• NEDA on foreign aid: Right idea, wrong context

    Ben D. Kritz

    Ben D. Kritz

    A few days before Typhoon Glenda flailed Luzon, National Economic Development Authority (NEDA) Director-General Arsenio Balisacan made some rather timely comments at a meeting of the UN-sponsored Development Cooperation Forum in New York.

    For the efficient use of foreign humanitarian and development aid, Balisacan said it is critical that it be “coordinated” with the national government.

    “Bypassing country systems and not coordinating with government tend to overburden local units tapped by development partners to carry out tasks. It unduly competes with government over needed manpower and other logistical resources,” Balisacan explained. “This undermines the ownership and accountability of government. It also results in inefficiency; as such external resources may not be aligned with government priorities. Moreover, it tends to defeat efforts to build domestic capacity to effectively address disasters by weakening rather than strengthening local institutional arrangements and initiatives.”

    Taken at face value, Balisacan’s comments are absolutely valid. A centrally-managed framework for relief and redevelopment working according to a single, comprehensive plan is the most efficient paradigm, and there are enough real-life examples of such systems that the concept is above debate. The system in Japan is perhaps the best-known; a little closer to home, the remarkable ability of the Province of Albay under Governor Joey Salceda to shake off frequent calamities is held up as the example worth emulating.

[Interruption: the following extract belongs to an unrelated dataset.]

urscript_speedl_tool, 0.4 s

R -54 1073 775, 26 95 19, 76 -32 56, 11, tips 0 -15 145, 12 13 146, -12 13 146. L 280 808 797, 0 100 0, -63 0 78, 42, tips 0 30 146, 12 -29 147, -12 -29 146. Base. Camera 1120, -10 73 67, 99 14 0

    Of course, Balisacan may have been preaching to the choir. His audience at the Development Cooperation Forum comprised the frequent contributors to disaster relief and reconstruction here in the Philippines—which has been a beneficiary of foreign assistance since time immemorial—and elsewhere throughout the world. They certainly understand what works and what doesn’t, which is why hearing it from an official of the Philippine government might have elicited reactions a little more skeptical than the quiet nods of agreement the statement would otherwise deserve.

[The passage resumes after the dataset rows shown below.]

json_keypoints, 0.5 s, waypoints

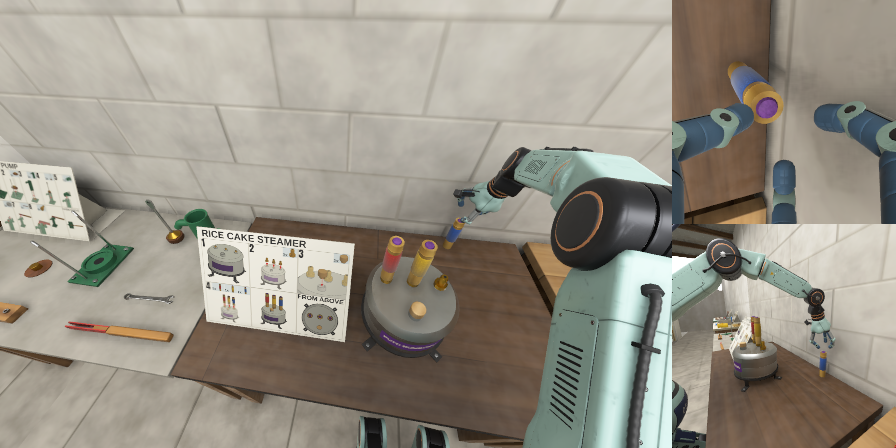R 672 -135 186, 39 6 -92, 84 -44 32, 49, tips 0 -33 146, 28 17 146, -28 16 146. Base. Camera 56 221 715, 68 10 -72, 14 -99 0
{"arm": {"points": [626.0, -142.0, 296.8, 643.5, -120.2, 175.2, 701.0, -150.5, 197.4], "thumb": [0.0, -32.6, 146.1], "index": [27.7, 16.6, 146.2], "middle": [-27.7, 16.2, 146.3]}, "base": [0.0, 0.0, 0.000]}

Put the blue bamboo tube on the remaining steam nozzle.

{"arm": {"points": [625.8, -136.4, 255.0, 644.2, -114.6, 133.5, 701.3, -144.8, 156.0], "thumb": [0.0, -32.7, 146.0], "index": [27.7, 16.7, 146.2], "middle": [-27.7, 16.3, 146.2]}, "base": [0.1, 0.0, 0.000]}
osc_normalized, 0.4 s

    That is because what would have been fresh in that particular audience’s memory is the last major catastrophe to strike their speaker’s home country, and the dubious outcomes global efforts to aid in the recovery suffered precisely because of “coordinating” with the Philippines “country systems,” such as they are. Balisacan—in his role as Economic Planning Secretary—cannot possibly be ignorant of the controversies that erupted in the wake of Typhoon Yolanda specifically, and have since overwhelmed the Philippine government in general, and we must be concerned whether his comments to the UN gathering were perceived as an example of “do as I say, not as I do.”

    In both the Bohol earthquake and the Typhoon Yolanda recovery, relief benefactors encountered a fragmented, highly-politicized, execrably slow-moving bureaucratic approach on the part of the Philippine government. Even under ideal circumstances—that is, without incidents of mishandling relief goods and funds for reasons of greed, petty political partisanship, or simple incompetence—getting aid to people who needed it was very nearly a Sisyphean effort for foreign donors. The tales of relief-related woe from either of those two disasters late in 2013 could easily fill this entire paper, and in the case of Typhoon Yolanda, a disaster of the sort of epic scale that attracts intense global attention for a time, the utter inability of the Philippines’ “country systems” to even contribute to the recovery effort, let alone actually manage it, became an international issue.

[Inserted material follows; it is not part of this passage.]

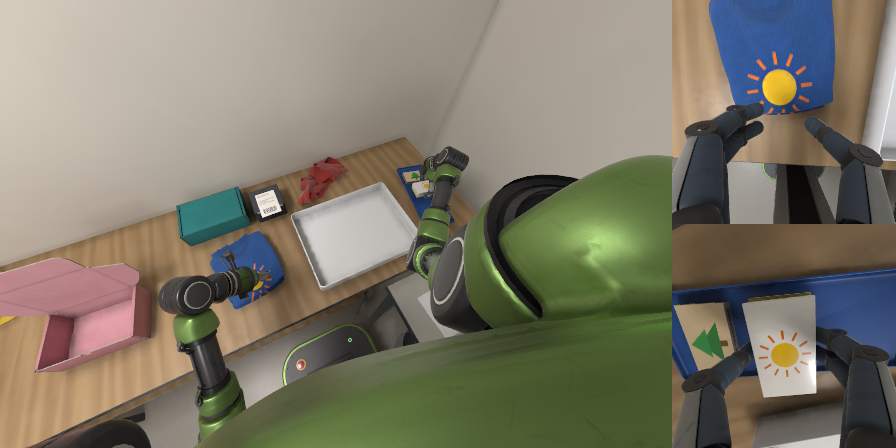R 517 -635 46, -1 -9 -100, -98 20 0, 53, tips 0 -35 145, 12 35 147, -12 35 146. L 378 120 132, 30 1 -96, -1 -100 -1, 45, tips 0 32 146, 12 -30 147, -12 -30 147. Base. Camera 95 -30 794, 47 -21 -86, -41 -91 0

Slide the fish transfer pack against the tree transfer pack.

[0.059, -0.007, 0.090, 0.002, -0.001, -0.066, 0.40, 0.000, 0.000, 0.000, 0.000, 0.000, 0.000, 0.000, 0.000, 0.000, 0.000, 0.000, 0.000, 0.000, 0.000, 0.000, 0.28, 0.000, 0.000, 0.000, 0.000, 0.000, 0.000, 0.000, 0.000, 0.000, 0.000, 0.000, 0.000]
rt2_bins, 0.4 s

    As an academic notion, Secretary Balisacan’s insistence that aid should be coursed through a centralized system managed by the national government is axiomatic. Coming from a representative of a government the world now knows cannot efficiently handle even the most basic relief tasks and is under grave suspicion for mishandling public funds on a massive scale, however, and the assertion comes across as disingenuous at best.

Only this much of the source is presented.